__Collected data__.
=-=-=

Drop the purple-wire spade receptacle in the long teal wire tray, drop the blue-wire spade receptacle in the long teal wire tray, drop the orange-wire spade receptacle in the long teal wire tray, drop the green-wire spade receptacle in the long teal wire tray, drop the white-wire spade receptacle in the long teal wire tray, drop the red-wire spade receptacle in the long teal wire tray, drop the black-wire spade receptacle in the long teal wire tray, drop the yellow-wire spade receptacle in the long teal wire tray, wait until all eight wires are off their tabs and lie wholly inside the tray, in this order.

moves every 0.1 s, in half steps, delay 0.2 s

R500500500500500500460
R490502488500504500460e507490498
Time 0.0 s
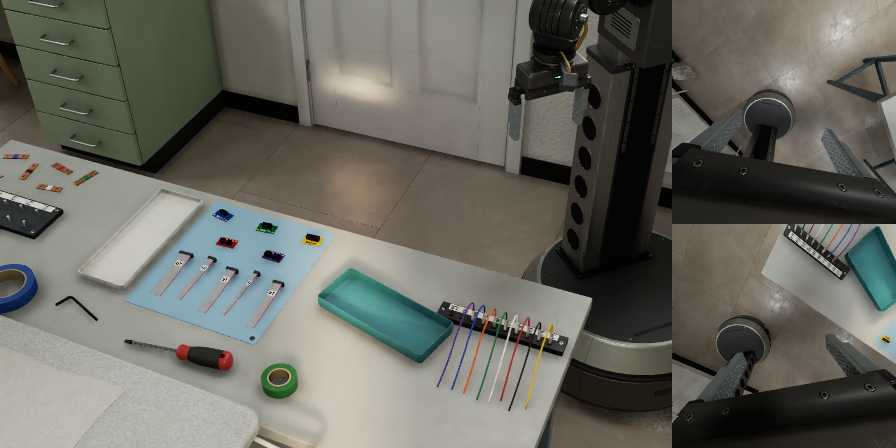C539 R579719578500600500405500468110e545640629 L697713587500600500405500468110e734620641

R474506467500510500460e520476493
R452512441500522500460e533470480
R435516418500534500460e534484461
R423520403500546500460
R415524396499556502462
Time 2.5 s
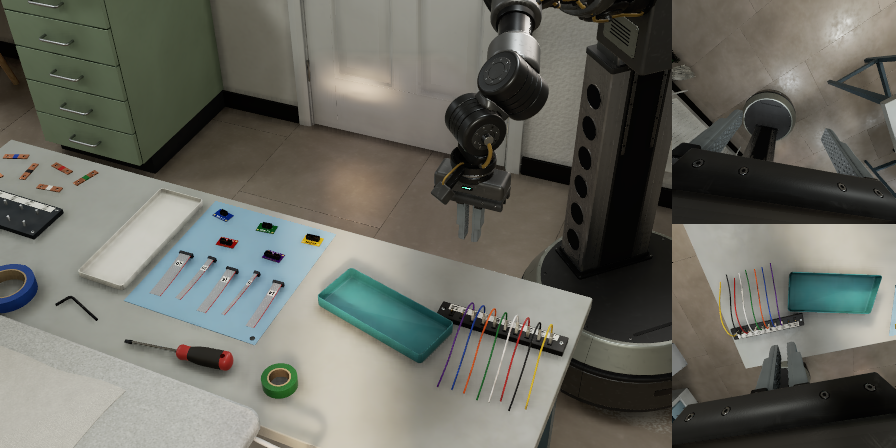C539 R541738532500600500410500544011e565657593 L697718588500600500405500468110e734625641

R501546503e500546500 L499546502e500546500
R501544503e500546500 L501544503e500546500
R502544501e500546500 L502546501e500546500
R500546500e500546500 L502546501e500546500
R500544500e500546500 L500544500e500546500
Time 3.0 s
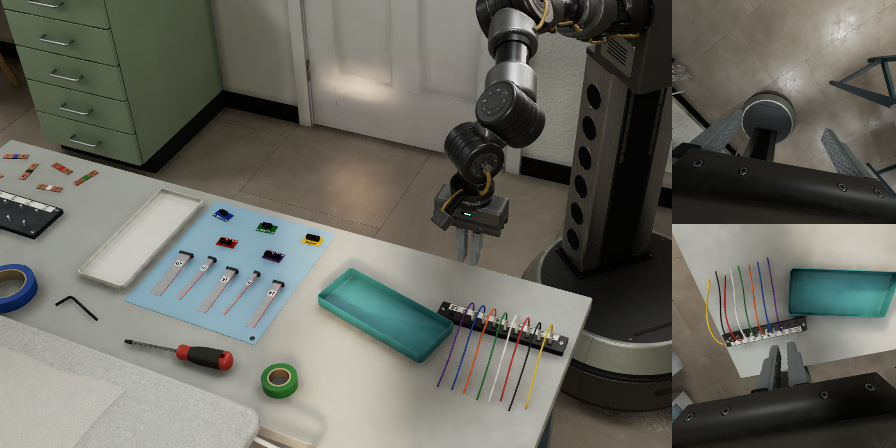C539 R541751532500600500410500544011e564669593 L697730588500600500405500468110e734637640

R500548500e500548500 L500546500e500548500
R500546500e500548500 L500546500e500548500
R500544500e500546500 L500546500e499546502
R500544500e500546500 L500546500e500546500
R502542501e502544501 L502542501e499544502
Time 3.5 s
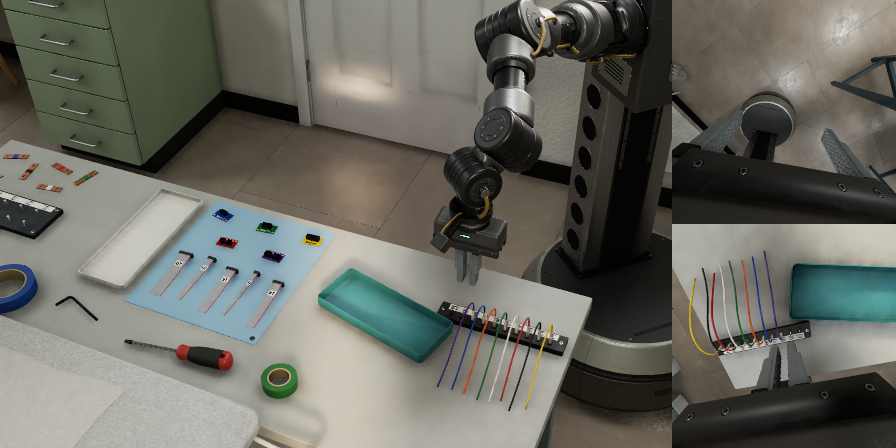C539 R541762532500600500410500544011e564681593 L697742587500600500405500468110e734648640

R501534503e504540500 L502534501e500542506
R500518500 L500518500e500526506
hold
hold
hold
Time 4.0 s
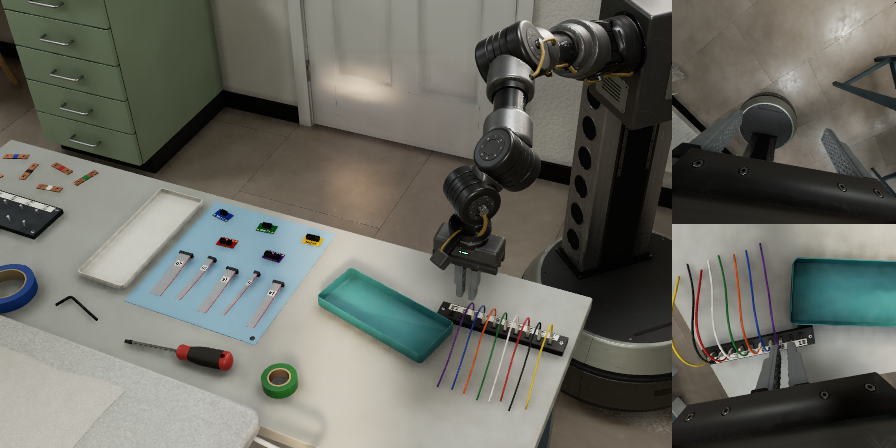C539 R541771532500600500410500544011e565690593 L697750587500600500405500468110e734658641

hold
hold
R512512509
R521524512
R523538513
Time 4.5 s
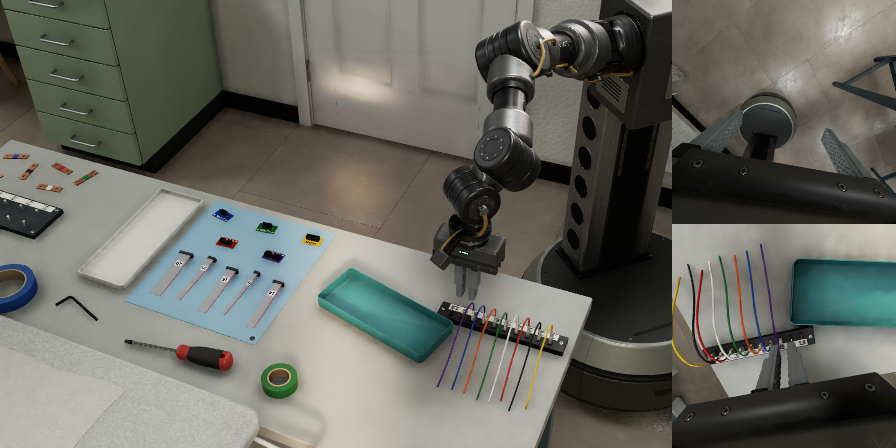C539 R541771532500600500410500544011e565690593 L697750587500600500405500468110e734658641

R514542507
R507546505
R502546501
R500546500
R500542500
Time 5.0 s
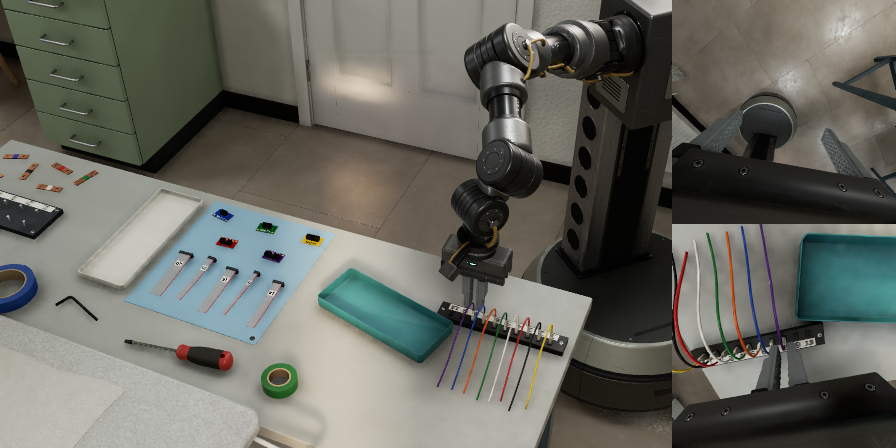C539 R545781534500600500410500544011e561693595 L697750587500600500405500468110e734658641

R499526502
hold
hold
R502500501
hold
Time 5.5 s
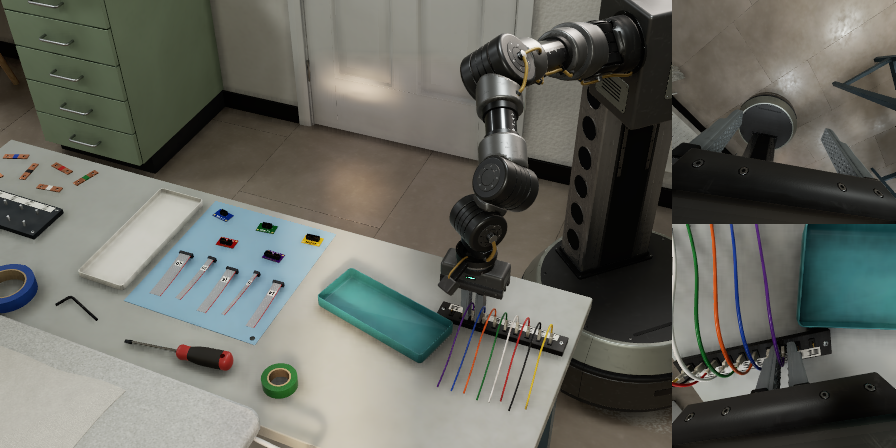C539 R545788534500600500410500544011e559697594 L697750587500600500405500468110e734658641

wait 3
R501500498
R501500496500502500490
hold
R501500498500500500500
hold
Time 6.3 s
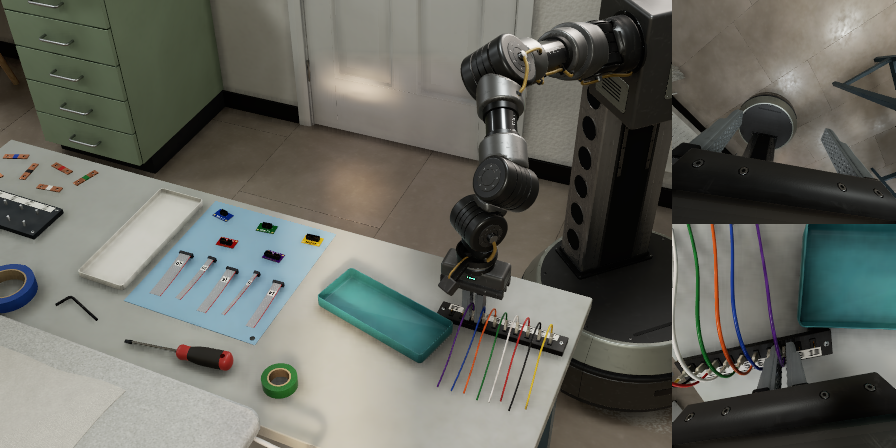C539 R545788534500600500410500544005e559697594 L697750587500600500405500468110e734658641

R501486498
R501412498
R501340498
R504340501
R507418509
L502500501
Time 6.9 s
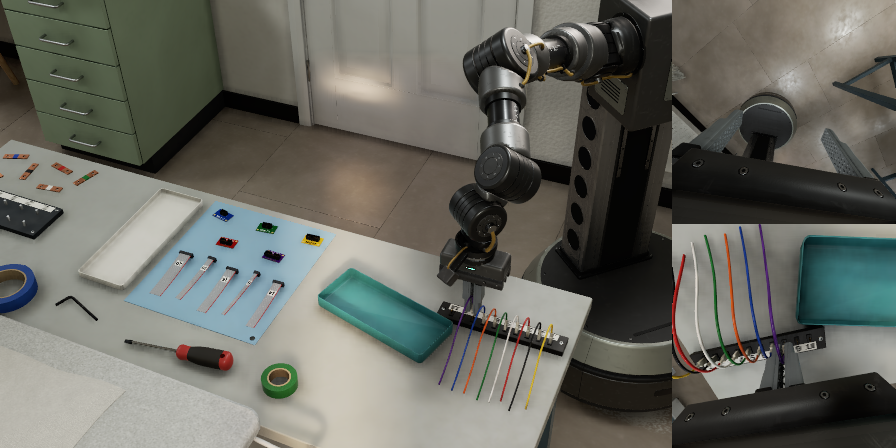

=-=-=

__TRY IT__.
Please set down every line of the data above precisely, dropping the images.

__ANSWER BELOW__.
Drop the purple-wire spade receptacle in the long teal wire tray, drop the blue-wire spade receptacle in the long teal wire tray, drop the orange-wire spade receptacle in the long teal wire tray, drop the green-wire spade receptacle in the long teal wire tray, drop the white-wire spade receptacle in the long teal wire tray, drop the red-wire spade receptacle in the long teal wire tray, drop the black-wire spade receptacle in the long teal wire tray, drop the yellow-wire spade receptacle in the long teal wire tray, wait until all eight wires are off their tabs and lie wholly inside the tray, in this order.

moves every 0.1 s, in half steps, delay 0.2 s

R500500500500500500460
R490502488500504500460e507490498
Time 0.0 s
C539 R579719578500600500405500468110e545640629 L697713587500600500405500468110e734620641

R474506467500510500460e520476493
R452512441500522500460e533470480
R435516418500534500460e534484461
R423520403500546500460
R415524396499556502462
Time 2.5 s
C539 R541738532500600500410500544011e565657593 L697718588500600500405500468110e734625641

R501546503e500546500 L499546502e500546500
R501544503e500546500 L501544503e500546500
R502544501e500546500 L502546501e500546500
R500546500e500546500 L502546501e500546500
R500544500e500546500 L500544500e500546500
Time 3.0 s
C539 R541751532500600500410500544011e564669593 L697730588500600500405500468110e734637640

R500548500e500548500 L500546500e500548500
R500546500e500548500 L500546500e500548500
R500544500e500546500 L500546500e499546502
R500544500e500546500 L500546500e500546500
R502542501e502544501 L502542501e499544502
Time 3.5 s
C539 R541762532500600500410500544011e564681593 L697742587500600500405500468110e734648640

R501534503e504540500 L502534501e500542506
R500518500 L500518500e500526506
hold
hold
hold
Time 4.0 s
C539 R541771532500600500410500544011e565690593 L697750587500600500405500468110e734658641

hold
hold
R512512509
R521524512
R523538513
Time 4.5 s
C539 R541771532500600500410500544011e565690593 L697750587500600500405500468110e734658641

R514542507
R507546505
R502546501
R500546500
R500542500
Time 5.0 s
C539 R545781534500600500410500544011e561693595 L697750587500600500405500468110e734658641

R499526502
hold
hold
R502500501
hold
Time 5.5 s
C539 R545788534500600500410500544011e559697594 L697750587500600500405500468110e734658641

wait 3
R501500498
R501500496500502500490
hold
R501500498500500500500
hold
Time 6.3 s
C539 R545788534500600500410500544005e559697594 L697750587500600500405500468110e734658641

R501486498
R501412498
R501340498
R504340501
R507418509
L502500501
Time 6.9 s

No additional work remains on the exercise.